One call he’s especially proud of was for Minnesota-based UnitedHealth Group. In 2012, with Obamacare being challenged in the U.S. Supreme Court, sector uncertainty led to health insurers trading low. Not only did Cavallo suspect the Affordable Care Act would remain in place, but he noticed signs that UnitedHealth was pivoting to take advantage of it.
“That’s been a home run over the past 11 or 12 years,” he said.
Over the years, Montanari and Cavallo have rolled with market fluctuations, widened the scope of their search for opportunities, and learned to sit tight when conditions allow.
Above all, they have come to trust each other’s judgment, running their observations past each other almost daily.
“Whenever I’m going through something tough, I remind myself that Marcello has probably gone through similar things,” Cavallo said. “There’s that ability to lean on each other. And that’s really special.”
Performance of the RBC Life Science & Technology Fund (Series A)

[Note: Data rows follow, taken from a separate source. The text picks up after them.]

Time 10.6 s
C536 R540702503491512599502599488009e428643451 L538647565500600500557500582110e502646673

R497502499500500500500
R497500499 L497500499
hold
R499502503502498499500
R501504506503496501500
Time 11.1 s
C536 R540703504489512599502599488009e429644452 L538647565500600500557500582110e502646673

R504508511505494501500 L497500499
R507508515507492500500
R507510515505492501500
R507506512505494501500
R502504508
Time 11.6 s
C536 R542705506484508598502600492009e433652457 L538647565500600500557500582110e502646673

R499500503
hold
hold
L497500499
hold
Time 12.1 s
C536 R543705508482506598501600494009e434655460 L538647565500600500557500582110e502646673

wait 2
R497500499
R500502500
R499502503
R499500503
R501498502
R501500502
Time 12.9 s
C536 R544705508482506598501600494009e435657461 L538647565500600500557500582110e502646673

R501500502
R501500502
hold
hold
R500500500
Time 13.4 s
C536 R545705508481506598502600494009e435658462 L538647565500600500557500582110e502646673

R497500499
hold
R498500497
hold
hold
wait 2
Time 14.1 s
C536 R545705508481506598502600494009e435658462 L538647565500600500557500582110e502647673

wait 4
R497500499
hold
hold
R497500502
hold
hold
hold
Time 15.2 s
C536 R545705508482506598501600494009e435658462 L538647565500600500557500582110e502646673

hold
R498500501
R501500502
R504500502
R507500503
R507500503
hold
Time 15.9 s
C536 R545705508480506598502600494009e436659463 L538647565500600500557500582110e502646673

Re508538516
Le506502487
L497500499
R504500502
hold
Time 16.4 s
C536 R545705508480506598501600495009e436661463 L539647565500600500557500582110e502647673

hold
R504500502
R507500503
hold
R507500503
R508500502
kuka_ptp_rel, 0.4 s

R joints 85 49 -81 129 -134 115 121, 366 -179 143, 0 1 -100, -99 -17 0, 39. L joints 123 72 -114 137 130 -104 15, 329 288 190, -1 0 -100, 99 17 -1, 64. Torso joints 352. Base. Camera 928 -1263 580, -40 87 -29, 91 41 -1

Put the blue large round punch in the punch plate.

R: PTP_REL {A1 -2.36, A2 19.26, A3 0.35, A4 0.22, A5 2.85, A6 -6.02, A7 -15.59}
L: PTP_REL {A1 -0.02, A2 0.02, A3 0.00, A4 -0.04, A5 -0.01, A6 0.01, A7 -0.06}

- Net assets (as of Nov. 30, 2023): $1.4 billion
- Management expense ratio: 2.05%
- YTD return: 25.6%
- Total number of investments: 79
- Top 10 investments (52%): Microsoft Corp., Apple Inc., Alphabet Inc., NVIDIA Corp, Meta Platforms Inc., UnitedHealth Group Inc., Eli Lilly and Co., Broadcom Inc., Merck & Co Inc., Visa Inc.
- Risk rating: Medium
- 10-year trailing return: 16.1%
- Awards: FundGrade A+ Rating Award at the 2022 FundGrade A+ Awards.
As of Oct. 31 unless otherwise stated
Methodology
Investment Executive uses a points-based scoring system to rate Canadian mutual funds that have a minimum record of 10 years. Points are awarded for each year of positive annual returns as well as for relative outperformance and quartile rankings. IE also assesses cumulative 10-year returns, management expense ratios and volatility. Data courtesy of Morningstar Inc.